A cross-Channel power cable project has been rejected by the government despite pressure to bolster energy supplies in the face of an unprecedented surge in prices.
Business Secretary Kwasi Kwarteng decided to dismiss Aquind’s plans to provide a new electricity link between Portsmouth and Normandy in France.
The proposal was controversial as a company director, Alexander Temerko, has previously donated more than £1m to the Conservative Party.
Giving the green light to the project could have reignited the sleaze row that first enveloped the government late last year.
The claims have related to MPs’ lobbying, second jobs and the prime minister’s own financial affairs.
But a letter published on the Planning Inspectorate website showed Mr Kwarteng had decided to “refuse development consent” having considered his obligations under the energy National Policy Statement.
Berwick-upon-Tweed MP Anne-Marie Trevelyan, now the International Trade Secretary, removed herself from the process in July over funding received by Northumberland Conservatives.
In 2020, Mr Temerko – a British citizen who was born in the former Soviet Union- told MPs that Russian-linked businessmen have “zero” political influence.
The proposed £1.2bn interconnector had faced stiff opposition in Portsmouth, where campaigners had argued against the route, adding that the construction would have led to chaos in a densely-populated City and destroyed landmarks.
Trade minister Penny Mordaunt, the MP for Portsmouth North, celebrated the decision, tweeting “we did it”.
Portsmouth South MP Stephen Morgan, a Labour frontbencher, said: “The government have finally seen sense and stopped the disastrous Aquind project.

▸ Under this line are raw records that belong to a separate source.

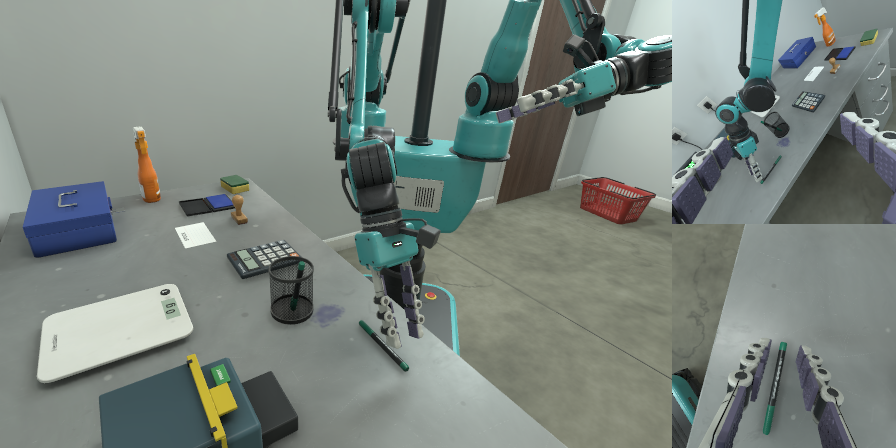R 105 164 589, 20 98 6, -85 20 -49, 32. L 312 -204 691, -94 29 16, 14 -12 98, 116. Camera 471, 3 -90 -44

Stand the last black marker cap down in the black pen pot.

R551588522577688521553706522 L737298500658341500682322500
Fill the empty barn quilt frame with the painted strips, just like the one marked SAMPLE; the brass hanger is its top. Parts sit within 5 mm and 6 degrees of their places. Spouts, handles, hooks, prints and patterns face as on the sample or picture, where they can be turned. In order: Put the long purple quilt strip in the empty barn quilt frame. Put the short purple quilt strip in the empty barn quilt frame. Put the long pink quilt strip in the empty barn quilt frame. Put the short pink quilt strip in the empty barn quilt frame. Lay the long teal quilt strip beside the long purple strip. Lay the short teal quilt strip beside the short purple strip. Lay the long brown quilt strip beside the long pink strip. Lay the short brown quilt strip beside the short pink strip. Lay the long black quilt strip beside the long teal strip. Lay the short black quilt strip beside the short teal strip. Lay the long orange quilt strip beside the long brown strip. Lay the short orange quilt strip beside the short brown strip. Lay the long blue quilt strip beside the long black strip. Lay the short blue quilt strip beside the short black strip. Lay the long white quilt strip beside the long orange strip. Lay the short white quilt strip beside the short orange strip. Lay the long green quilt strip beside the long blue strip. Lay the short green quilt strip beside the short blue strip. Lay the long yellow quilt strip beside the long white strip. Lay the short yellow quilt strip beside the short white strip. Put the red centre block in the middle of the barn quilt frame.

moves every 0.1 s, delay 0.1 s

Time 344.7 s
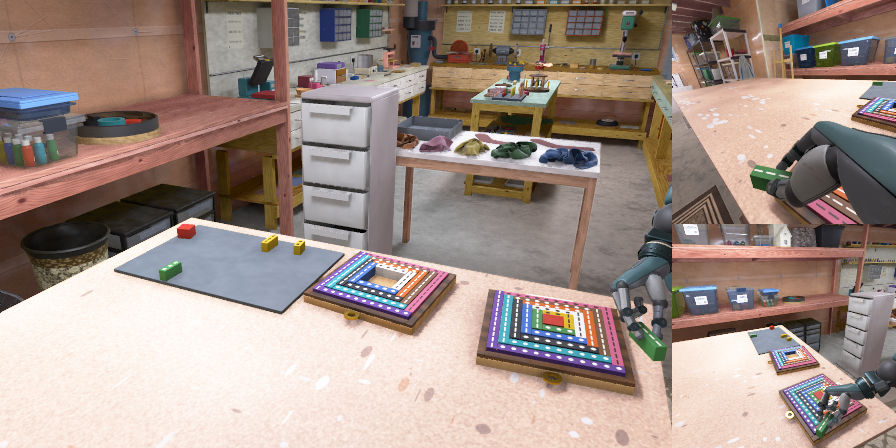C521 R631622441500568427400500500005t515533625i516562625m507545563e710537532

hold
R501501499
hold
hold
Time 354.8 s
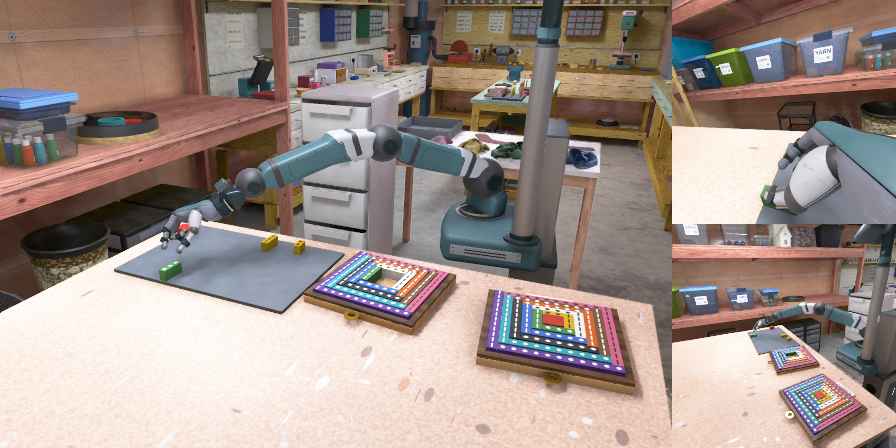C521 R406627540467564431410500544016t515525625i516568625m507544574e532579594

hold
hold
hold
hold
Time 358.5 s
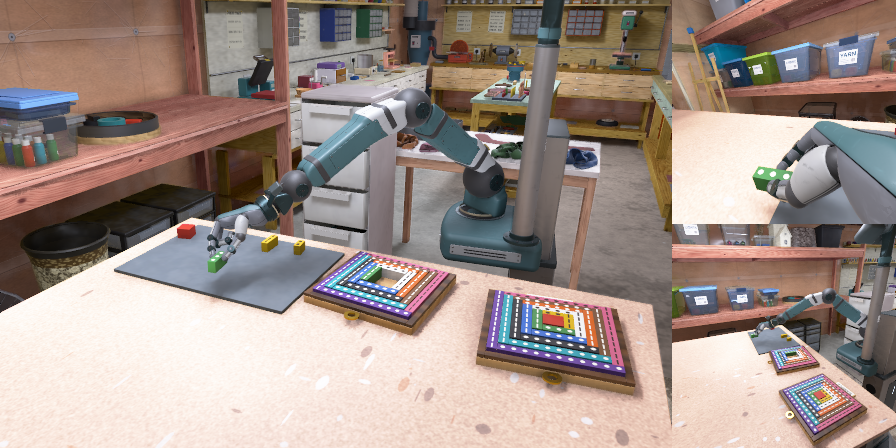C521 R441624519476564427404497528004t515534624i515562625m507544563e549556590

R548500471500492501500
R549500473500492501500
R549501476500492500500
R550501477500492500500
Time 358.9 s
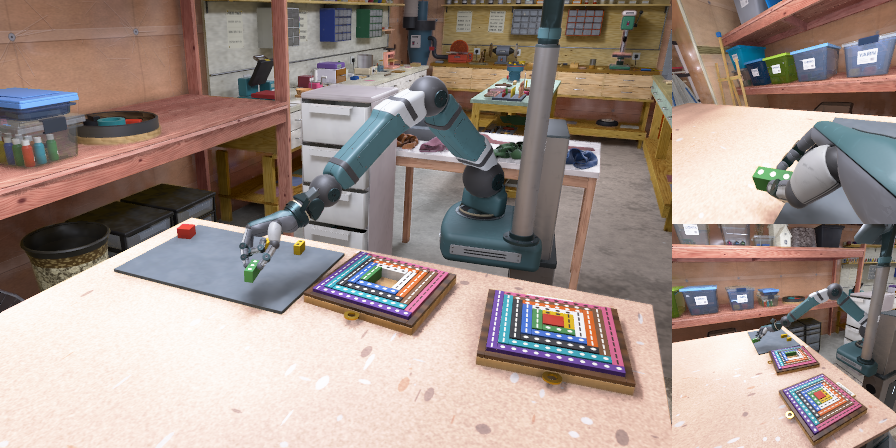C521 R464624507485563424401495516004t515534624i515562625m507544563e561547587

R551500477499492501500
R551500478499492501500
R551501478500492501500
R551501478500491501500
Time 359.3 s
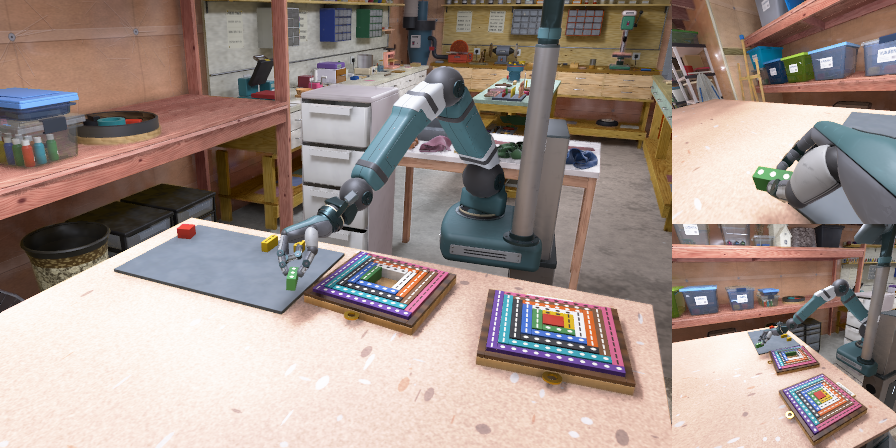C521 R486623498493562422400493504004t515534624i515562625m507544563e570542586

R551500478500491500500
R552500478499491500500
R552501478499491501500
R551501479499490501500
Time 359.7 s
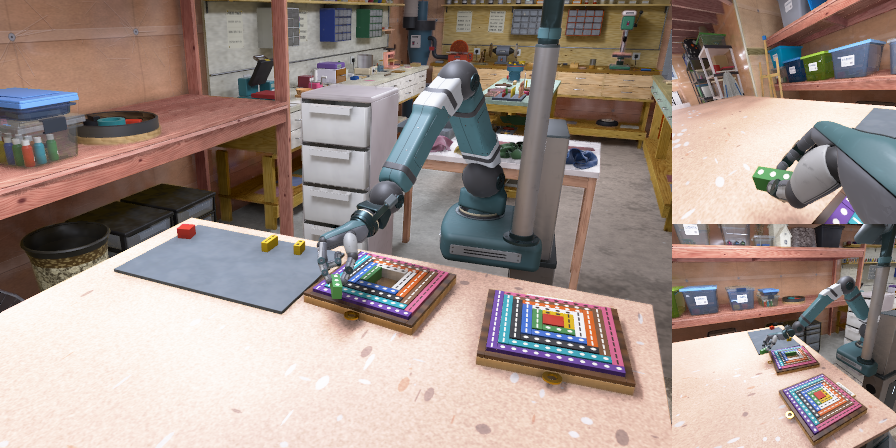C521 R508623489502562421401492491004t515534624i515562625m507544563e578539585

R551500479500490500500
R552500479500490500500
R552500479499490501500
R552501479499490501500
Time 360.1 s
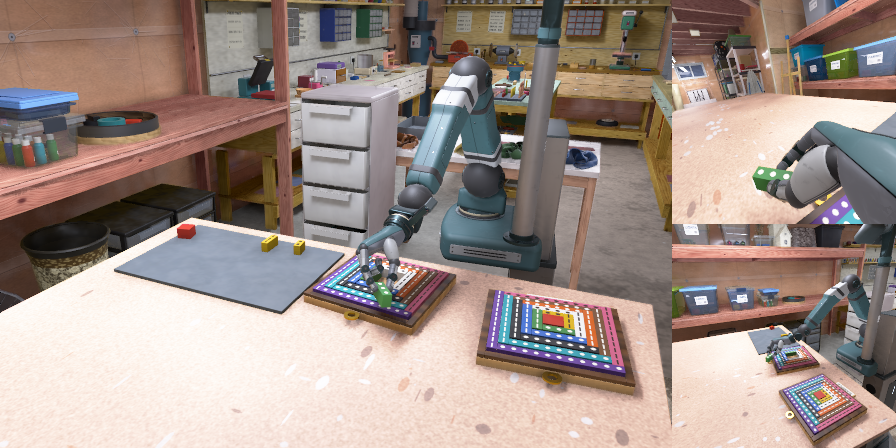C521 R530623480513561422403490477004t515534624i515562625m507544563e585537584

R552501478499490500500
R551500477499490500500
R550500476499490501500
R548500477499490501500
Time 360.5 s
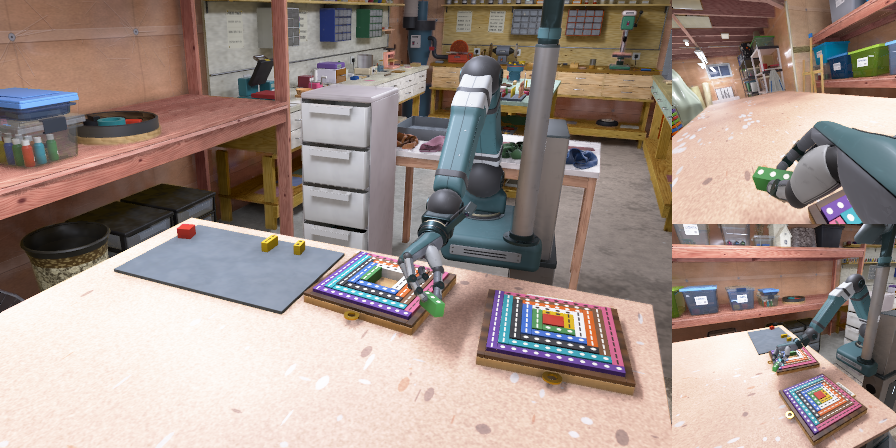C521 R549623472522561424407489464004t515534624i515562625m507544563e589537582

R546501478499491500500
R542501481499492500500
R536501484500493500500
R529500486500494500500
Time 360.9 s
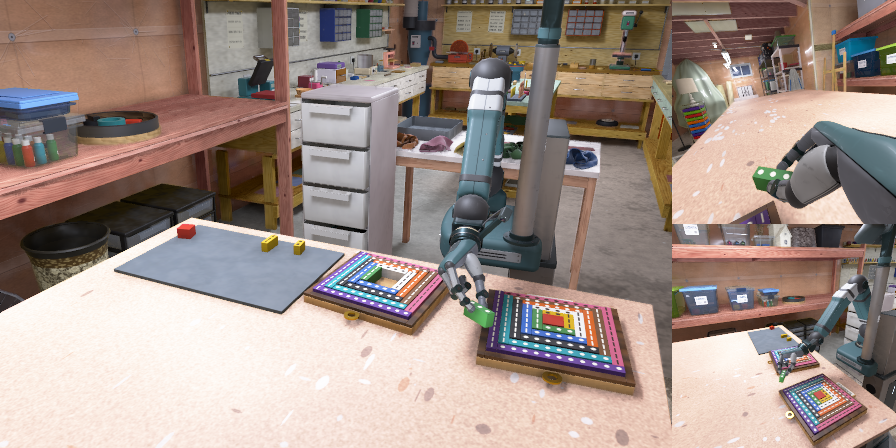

“This is a victory for the people of Portsmouth over years of uncertainty and Tory cronyism.”
Interconnectors are cables which help grid operators meet supply and demand for electricity.
Aquind’s case for development was boosted when a fire last September knocked out a UK-France power link at Sellindge in Kent.
It is not expected to be operational again until late 2023 at the earliest.
The blaze contributed to the unprecedented surge in wholesale gas costs last year – costs that are tipped to result in a 50% rise in the energy price cap in April to an average £2,000.
Other factors behind the spike included poor wind generation from unhelpful weather conditions and a failure across Europe to replenish gas stocks after a cold end to the previous winter.
The scenario sparked a big debate over energy security Europe-wide amid the rush for renewables to bolster action against climate change.